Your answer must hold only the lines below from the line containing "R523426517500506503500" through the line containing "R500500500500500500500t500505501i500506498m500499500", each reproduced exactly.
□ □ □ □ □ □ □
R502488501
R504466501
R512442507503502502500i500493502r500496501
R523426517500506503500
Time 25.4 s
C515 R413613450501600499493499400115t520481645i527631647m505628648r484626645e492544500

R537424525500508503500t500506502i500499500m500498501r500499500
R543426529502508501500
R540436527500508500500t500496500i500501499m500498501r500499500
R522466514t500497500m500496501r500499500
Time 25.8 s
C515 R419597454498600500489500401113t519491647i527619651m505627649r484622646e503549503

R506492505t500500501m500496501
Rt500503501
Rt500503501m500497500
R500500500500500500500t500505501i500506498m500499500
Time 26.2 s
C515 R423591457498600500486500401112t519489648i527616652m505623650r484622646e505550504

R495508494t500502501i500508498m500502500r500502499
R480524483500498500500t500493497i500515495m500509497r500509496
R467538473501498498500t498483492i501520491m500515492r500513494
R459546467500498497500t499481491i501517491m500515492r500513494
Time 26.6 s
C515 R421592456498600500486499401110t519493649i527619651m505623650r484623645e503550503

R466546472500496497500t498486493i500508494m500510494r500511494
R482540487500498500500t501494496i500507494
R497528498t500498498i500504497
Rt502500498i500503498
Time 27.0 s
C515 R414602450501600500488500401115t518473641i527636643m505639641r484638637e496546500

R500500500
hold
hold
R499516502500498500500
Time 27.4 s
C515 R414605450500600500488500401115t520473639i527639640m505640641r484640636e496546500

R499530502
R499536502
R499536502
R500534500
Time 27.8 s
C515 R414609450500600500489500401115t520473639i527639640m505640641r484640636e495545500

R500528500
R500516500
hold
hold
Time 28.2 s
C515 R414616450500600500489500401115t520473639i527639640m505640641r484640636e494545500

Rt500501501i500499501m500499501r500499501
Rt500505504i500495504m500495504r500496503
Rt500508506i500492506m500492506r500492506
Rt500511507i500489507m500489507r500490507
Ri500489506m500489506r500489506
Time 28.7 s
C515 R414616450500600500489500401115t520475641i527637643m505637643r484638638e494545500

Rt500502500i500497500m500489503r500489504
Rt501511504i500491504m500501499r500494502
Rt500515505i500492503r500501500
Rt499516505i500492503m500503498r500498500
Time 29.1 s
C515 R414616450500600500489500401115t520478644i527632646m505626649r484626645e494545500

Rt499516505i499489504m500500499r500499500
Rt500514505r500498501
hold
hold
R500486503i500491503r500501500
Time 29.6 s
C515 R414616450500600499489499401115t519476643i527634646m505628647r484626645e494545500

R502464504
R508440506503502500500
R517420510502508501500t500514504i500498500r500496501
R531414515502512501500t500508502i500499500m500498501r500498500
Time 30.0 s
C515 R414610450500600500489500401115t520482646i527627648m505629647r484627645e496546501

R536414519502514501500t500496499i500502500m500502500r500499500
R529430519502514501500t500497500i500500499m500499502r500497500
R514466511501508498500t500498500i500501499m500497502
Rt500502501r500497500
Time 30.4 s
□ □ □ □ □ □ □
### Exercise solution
R523426517500506503500
Time 25.4 s
C515 R413613450501600499493499400115t520481645i527631647m505628648r484626645e492544500

R537424525500508503500t500506502i500499500m500498501r500499500
R543426529502508501500
R540436527500508500500t500496500i500501499m500498501r500499500
R522466514t500497500m500496501r500499500
Time 25.8 s
C515 R419597454498600500489500401113t519491647i527619651m505627649r484622646e503549503

R506492505t500500501m500496501
Rt500503501
Rt500503501m500497500
R500500500500500500500t500505501i500506498m500499500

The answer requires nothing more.